In "Modal expressions in Japanese and German planning discourse" Kameyama 
arrives at the conclusion that an improper use of modal constructions 
(caused by interference from the speaker's L1, German) conveys an 
impression of impoliteness in a formal Japanese discourse situation. While 
convincing from an objective point of view, the transcript of the specific 
discourse situation in the study alludes to the fact that the listener's 
background knowledge about the speaker can also influence the perception 
of the speaker's degree of politeness. Thus, at the beginning of the 
transcript before the L2 Japanese speaker commences his report, the L1 
Japanese audience jokes about him and says that he can deliver his speech 
in German. This shows that the listeners are aware of the fact that the 
speaker's Japanese might not meet native standards. Having established a 
common ground of expectations for the following speech act, the L2 
Japanese speaker's improper way of expressing modality could be 
interpreted as a lack of language competence by the L1 Japanese listeners, 
and so they might not necessarily regard his speech as impolite.

Altogether "Multilingual Communication" is a thought provoking and 
stimulating volume that not only indicates the vastness of the field, but 
also offers an in-depth view on diverse aspects of multilingual 
communication. In its complexity it reaches out to a wide target audience 
from the fields of multilingualism, language contact, translation studies, 
pragmatics, and discourse analysis.

Typos
p. 28: "functionally bilingually"
p. 30: "counties" (countries)
p. 70: "written is spoken" (written and spoken)
p. 101: "discourse makers" (discourse markers)
p. 159: "language us" (language use)
p. 160: "targettted"
p. 165: "discrepacy"
p. 179: "Saarbrüken" (Saarbrücken)

REFERENCES

Biber, D. 1988. Variation across speech and writing. Cambridge: UP.
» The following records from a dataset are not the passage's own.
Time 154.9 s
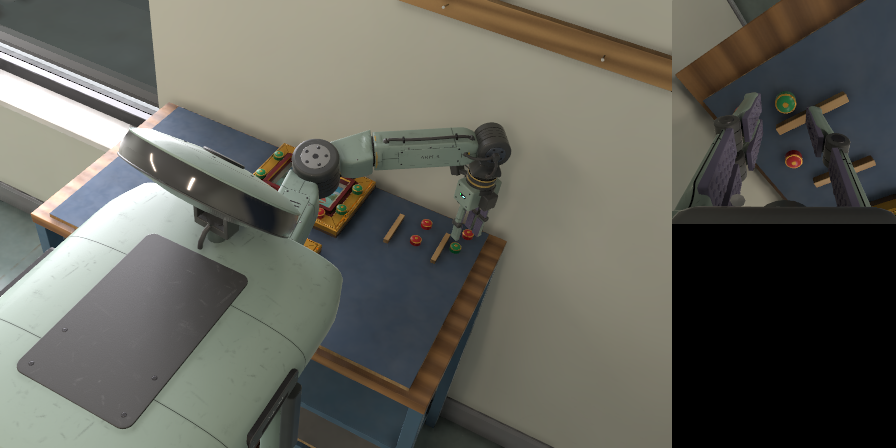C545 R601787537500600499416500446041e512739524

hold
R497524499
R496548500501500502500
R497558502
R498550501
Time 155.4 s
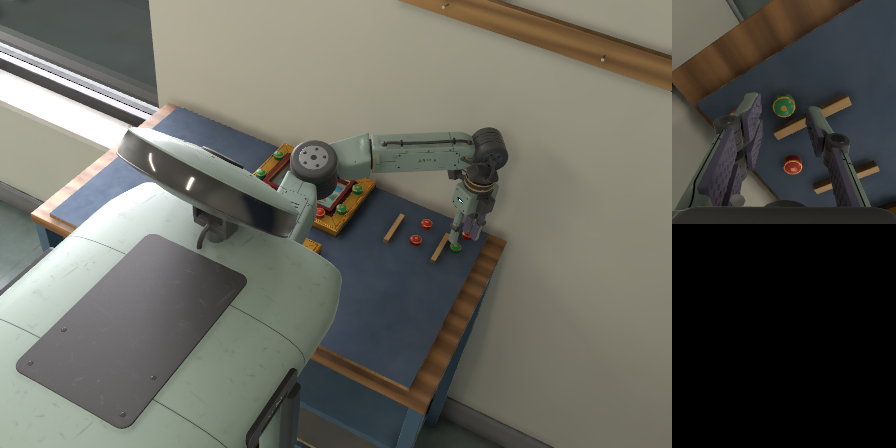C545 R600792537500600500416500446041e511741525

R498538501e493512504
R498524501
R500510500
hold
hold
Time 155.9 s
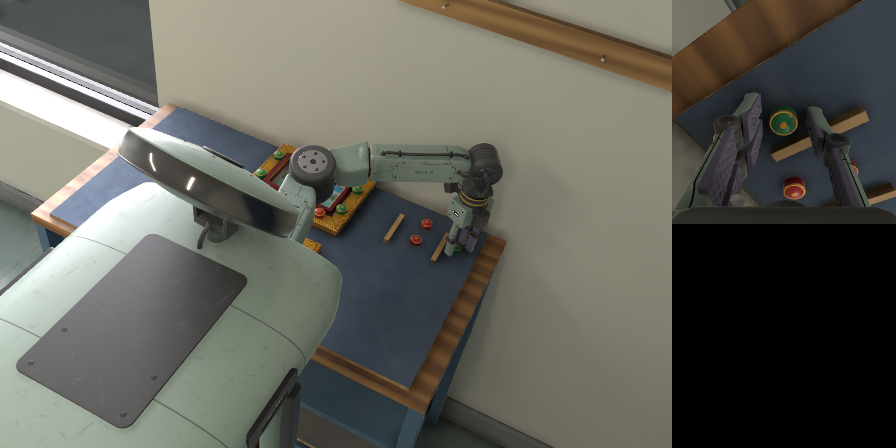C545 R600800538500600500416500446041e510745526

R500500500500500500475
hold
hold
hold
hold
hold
Biber, D. 1995. Cross-linguistic patterns of register and variation: 
diachronic similarities and differences. In D. Biber (ed.), Dimensions of 
register variation: A Cross-Linguistic Comparison, pp. 280-301, Cambridge: 
UP.

Coupland, N., Wiemann, J. M., and Giles, H.. 1991. Talk as problem and 
communication as miscommunication: an integrative analysis. In N. 
Coupland, H. Giles and J. M. Wiemann (eds.), Miscommunication and 
Problematic Talk, pp. 1-17, Newbury Park: Sage.

Halliday, M. A. K. 1979. Language as social semiotic: the social 
interpretation of language and meaning. London: Arnold.
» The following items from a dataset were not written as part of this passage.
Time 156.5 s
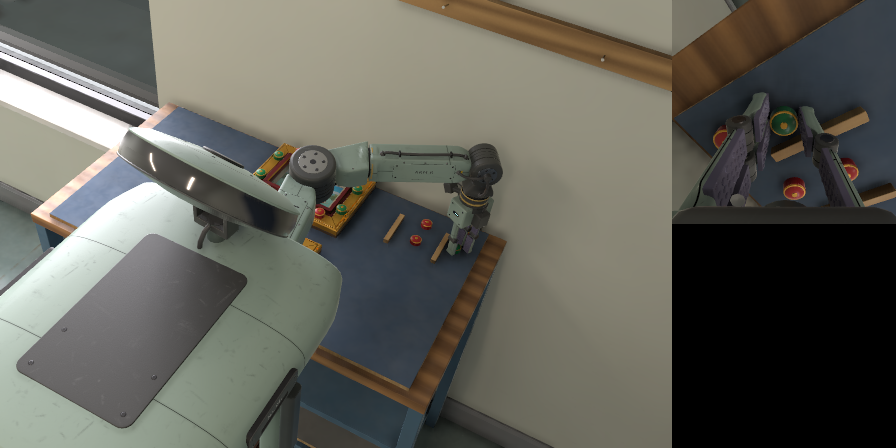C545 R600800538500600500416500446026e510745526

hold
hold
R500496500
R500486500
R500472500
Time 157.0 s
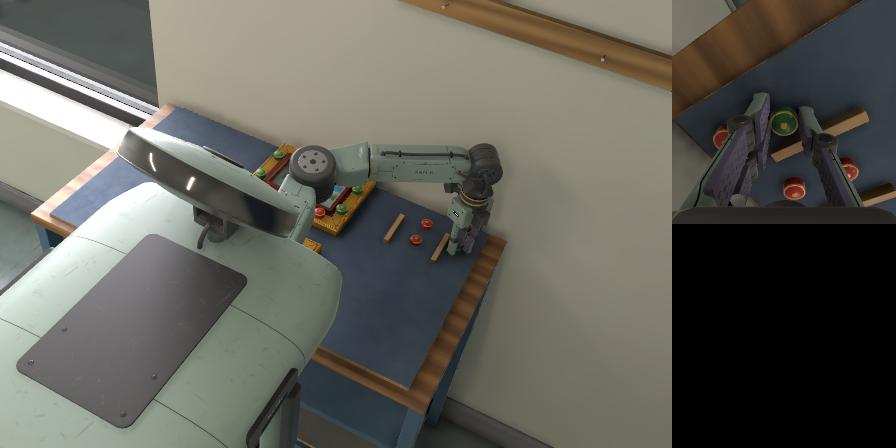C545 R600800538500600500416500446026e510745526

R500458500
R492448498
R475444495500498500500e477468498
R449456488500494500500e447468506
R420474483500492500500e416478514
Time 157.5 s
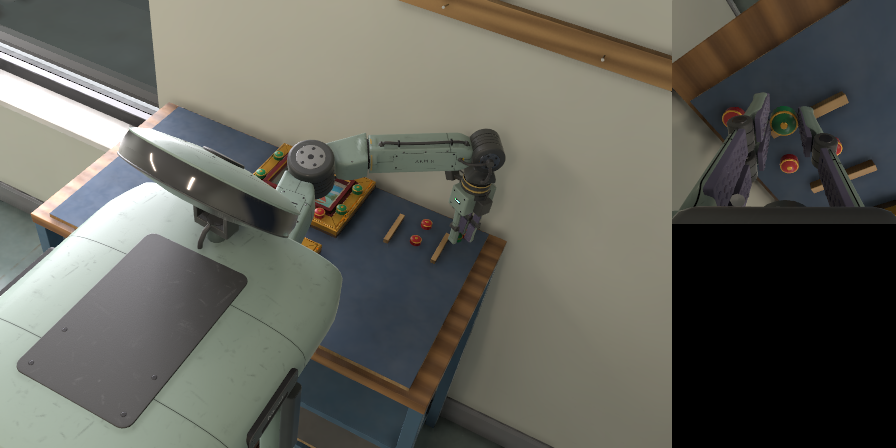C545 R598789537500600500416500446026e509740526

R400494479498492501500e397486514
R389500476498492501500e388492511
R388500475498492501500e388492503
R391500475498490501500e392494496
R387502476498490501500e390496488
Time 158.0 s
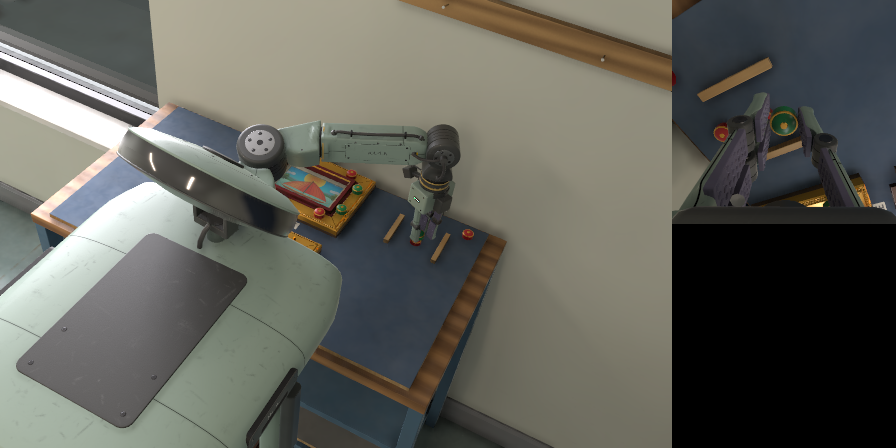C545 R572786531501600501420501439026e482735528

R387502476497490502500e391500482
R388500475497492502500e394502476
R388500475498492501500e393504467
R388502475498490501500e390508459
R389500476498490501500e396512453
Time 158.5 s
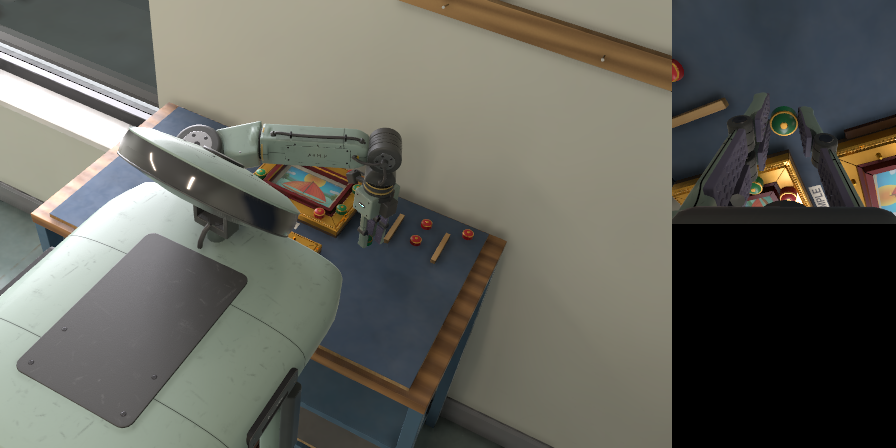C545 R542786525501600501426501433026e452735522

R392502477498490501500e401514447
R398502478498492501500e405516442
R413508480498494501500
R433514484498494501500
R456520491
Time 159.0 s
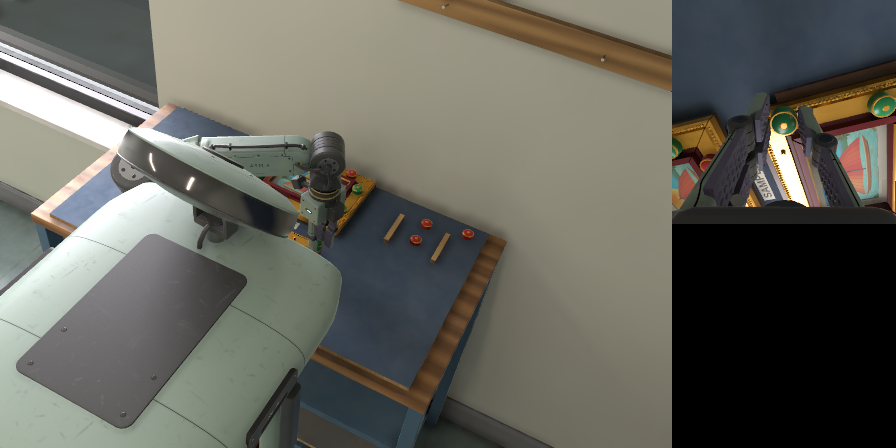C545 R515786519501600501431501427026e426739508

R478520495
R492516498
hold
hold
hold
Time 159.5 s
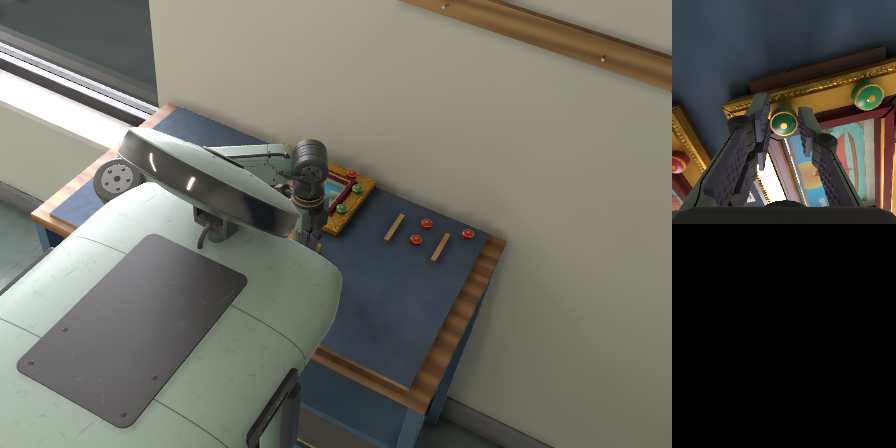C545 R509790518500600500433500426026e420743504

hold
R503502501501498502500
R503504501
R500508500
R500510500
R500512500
House, J. 1977. A Model for Translation Quality Assessment. Tübingen: Narr.

House, J. 1997. Translation Quality Assessment. A Model Revisited. 
Tübingen: Narr. 

ABOUT THE REVIEWER

Alexander Onysko is a PhD candidate at Innsbruck University, Austria. His 
research interest is language contact and multilingualism. The topic of 
his dissertation is: "Anglicisms in German: borrowing, lexical 
productivity, and code-switching in a written corpus of 'Der Spiegel'. He 
currently teaches German at Macalester College in St. Paul, MN.